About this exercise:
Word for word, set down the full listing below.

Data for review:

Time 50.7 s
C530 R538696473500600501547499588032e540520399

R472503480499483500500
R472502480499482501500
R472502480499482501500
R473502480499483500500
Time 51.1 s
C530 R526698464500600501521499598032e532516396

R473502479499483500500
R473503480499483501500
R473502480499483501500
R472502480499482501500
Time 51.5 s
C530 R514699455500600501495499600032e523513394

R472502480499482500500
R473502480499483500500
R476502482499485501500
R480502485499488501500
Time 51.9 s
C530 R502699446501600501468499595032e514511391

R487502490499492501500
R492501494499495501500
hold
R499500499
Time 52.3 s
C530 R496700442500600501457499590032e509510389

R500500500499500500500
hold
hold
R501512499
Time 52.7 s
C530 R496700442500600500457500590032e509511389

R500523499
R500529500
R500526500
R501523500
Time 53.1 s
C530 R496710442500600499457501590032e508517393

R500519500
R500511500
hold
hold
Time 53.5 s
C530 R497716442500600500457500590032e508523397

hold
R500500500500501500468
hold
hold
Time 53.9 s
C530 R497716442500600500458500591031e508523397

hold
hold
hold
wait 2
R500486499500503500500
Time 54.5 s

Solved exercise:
Time 50.7 s
C530 R538696473500600501547499588032e540520399

R472503480499483500500
R472502480499482501500
R472502480499482501500
R473502480499483500500
Time 51.1 s
C530 R526698464500600501521499598032e532516396

R473502479499483500500
R473503480499483501500
R473502480499483501500
R472502480499482501500
Time 51.5 s
C530 R514699455500600501495499600032e523513394

R472502480499482500500
R473502480499483500500
R476502482499485501500
R480502485499488501500
Time 51.9 s
C530 R502699446501600501468499595032e514511391

R487502490499492501500
R492501494499495501500
hold
R499500499
Time 52.3 s
C530 R496700442500600501457499590032e509510389

R500500500499500500500
hold
hold
R501512499
Time 52.7 s
C530 R496700442500600500457500590032e509511389

R500523499
R500529500
R500526500
R501523500
Time 53.1 s
C530 R496710442500600499457501590032e508517393

R500519500
R500511500
hold
hold
Time 53.5 s
C530 R497716442500600500457500590032e508523397

hold
R500500500500501500468
hold
hold
Time 53.9 s
C530 R497716442500600500458500591031e508523397

hold
hold
hold
wait 2
R500486499500503500500
Time 54.5 s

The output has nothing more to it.